9. The method of claim 8 wherein the oil absorbent material increases low end rheological properties of the drilling fluid.

10. The method of claim 8 wherein the oil absorbent material increases viscosity of the drilling fluid.

11. The method of claim 8 wherein the oil absorbent material further comprises at least one polymer selected from the group consisting of: styrene butadiene acrylate, styrene butadiene acrylate carbonate, a polymer comprising phthalate, a polymer comprising a fluorinated ether block amide, a polymer comprising a perfluorinated ether block amide, and any combination thereof.

12. The method of claim 8 wherein the drilling fluid comprises at least one base oil selected from the group consisting of: a linear base oil, a cyclic base oil, an aliphatic base oil, an aromatic base oil, an olefinic base oil, and an esterified base oil.

13. The method of claim 8 wherein the viscosity of the drilling fluid increases with the quantity of oil absorbent material added thereto.

14. The method of claim 8 further comprising allowing the oil absorbent material to absorb at least a portion of the oil in the wellbore after drilling with the drilling fluid.

15. The method of claim 14 further comprising cementing the wellbore after allowing the oil absorbent material to absorb at least a portion of the oil in the wellbore.

16. The method of claim 15 wherein the oil absorbent material increases the bonding strength between the wellbore and a cement introduced into the wellbore during the cementing the wellbore.

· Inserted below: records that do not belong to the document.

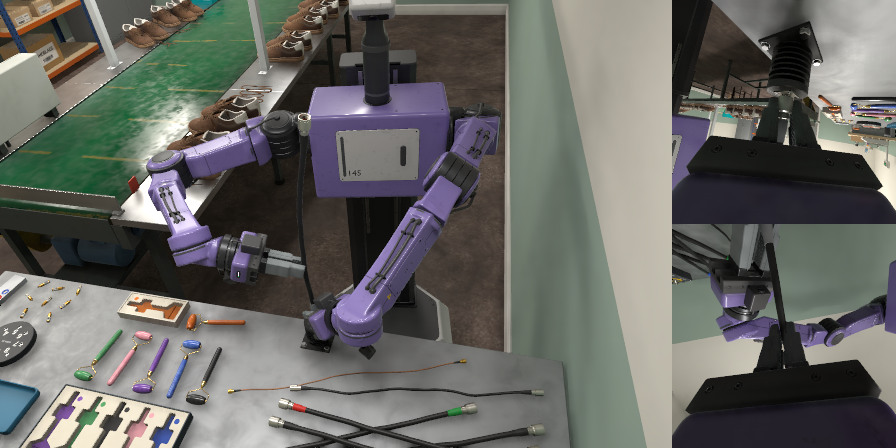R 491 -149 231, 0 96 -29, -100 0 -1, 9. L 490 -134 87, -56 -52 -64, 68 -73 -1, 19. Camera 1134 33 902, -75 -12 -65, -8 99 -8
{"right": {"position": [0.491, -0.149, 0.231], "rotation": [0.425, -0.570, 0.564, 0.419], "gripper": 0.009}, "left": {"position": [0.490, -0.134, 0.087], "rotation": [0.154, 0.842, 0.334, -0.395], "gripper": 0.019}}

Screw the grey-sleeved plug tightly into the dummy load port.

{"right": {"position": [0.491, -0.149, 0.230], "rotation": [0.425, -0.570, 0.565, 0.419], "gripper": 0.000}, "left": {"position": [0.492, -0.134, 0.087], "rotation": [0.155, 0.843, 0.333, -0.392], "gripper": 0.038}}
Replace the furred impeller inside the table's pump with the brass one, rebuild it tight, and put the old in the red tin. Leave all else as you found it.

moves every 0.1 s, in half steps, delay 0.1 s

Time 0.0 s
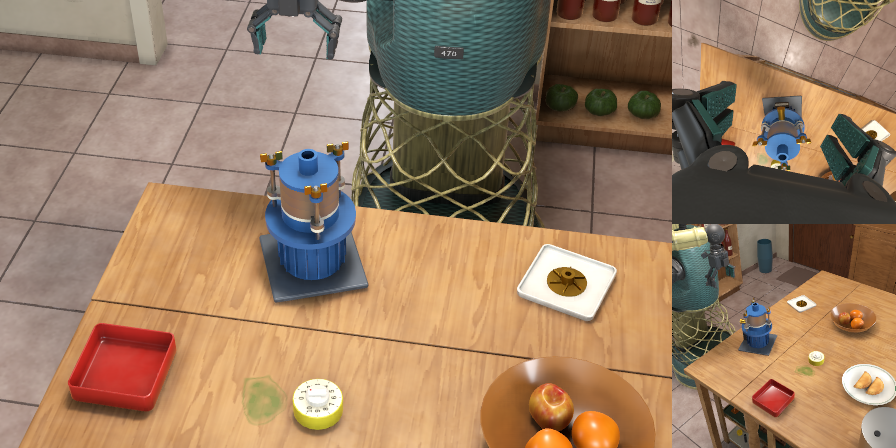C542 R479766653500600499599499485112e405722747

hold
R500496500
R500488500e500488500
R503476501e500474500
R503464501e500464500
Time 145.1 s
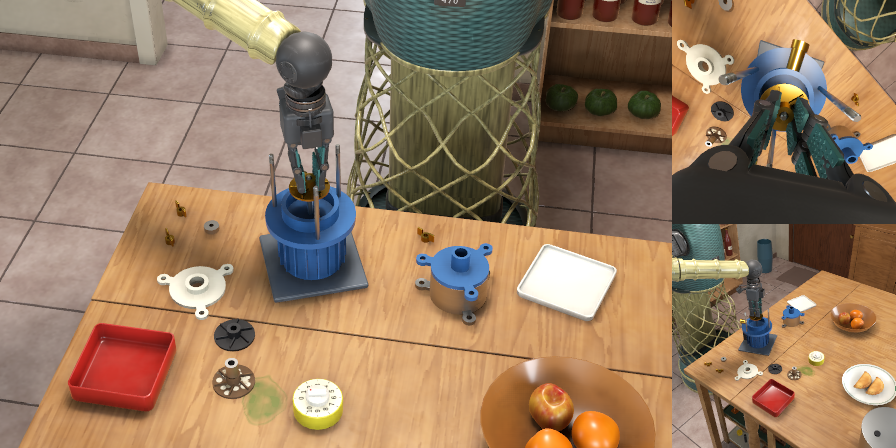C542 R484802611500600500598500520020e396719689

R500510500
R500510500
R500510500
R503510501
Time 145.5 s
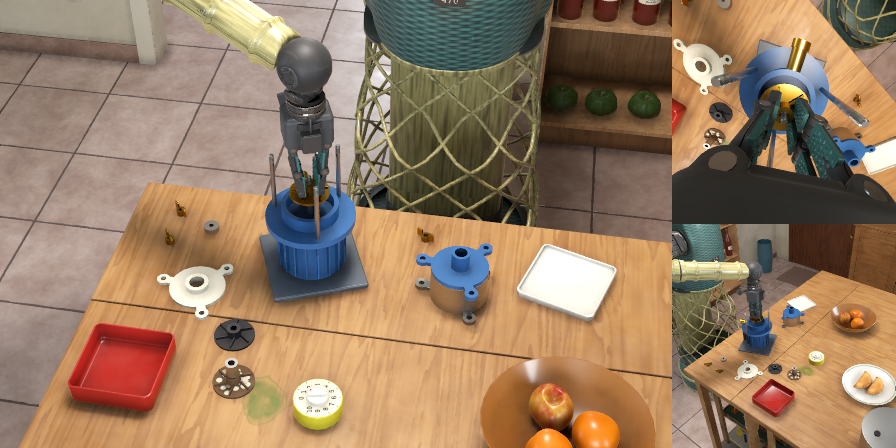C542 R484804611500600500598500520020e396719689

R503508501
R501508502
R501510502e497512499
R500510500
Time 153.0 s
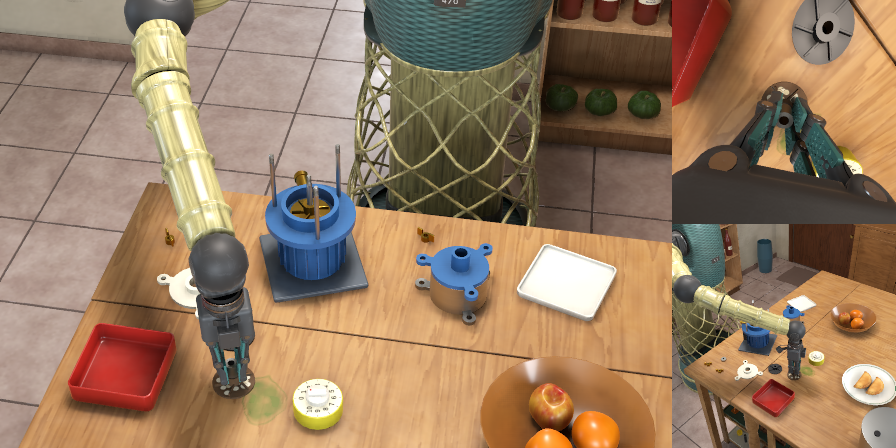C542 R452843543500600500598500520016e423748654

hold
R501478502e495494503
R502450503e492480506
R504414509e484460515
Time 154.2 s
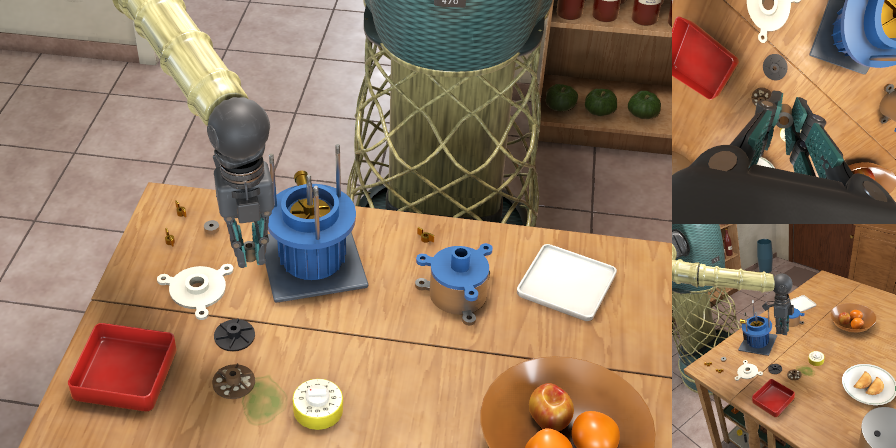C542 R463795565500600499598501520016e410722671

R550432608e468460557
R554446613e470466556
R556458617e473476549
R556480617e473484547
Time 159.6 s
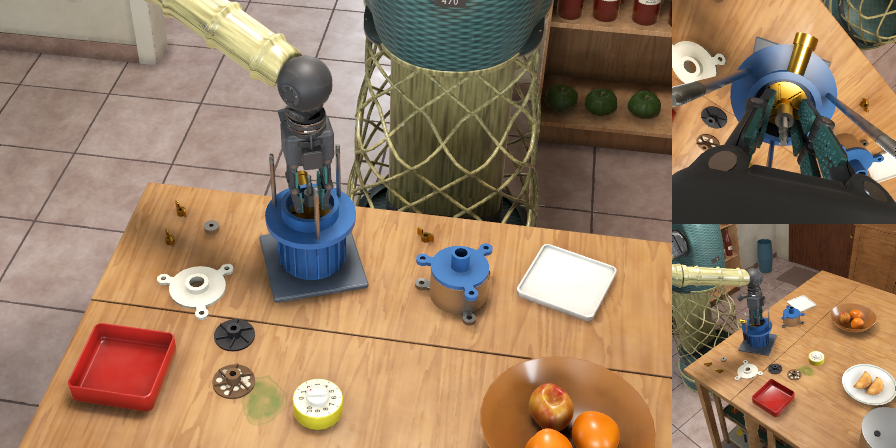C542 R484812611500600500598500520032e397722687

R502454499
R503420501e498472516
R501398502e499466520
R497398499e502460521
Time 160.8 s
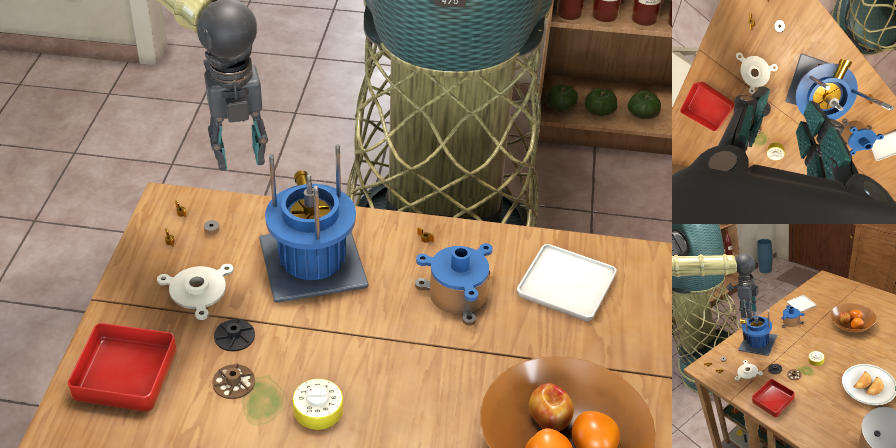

17. A method for treating a wellbore in a subterranean formation containing an oil comprising:

introducing an oil absorbent material into the wellbore, wherein the oil absorbent material is a homopolymer or a copolymer comprising a component selected from the group consisting of: styrene, butadiene, acrylate, phthalate, a carbonate salt thereof, and any combination thereof or an elastomer polymer comprising a monomer selected from the group consisting of: isoprene, isobutylene, ethylene, acrylonitrile, hydrogenated nitrile, norbornene, a fluorinated ether block amide, a perfluorinated ether block amide, any halogenated congener thereof, and any combination thereof;

allowing the oil absorbent material to absorb at least a portion of the oil in the wellbore; and

introducing a cement into the wellbore after allowing the oil absorbent material to absorb at least the portion of the oil in the wellbore.

18. The method of claim 17 wherein the oil absorbent material is adding to a drilling fluid before being introduced into the wellbore, and wherein the method further comprises drilling with the drilling fluid.

19. The method of claim 17 wherein the oil absorbent material increases the bonding strength of the cement.

20. The method of claim 17 further comprising allowing the cement to at least partially set.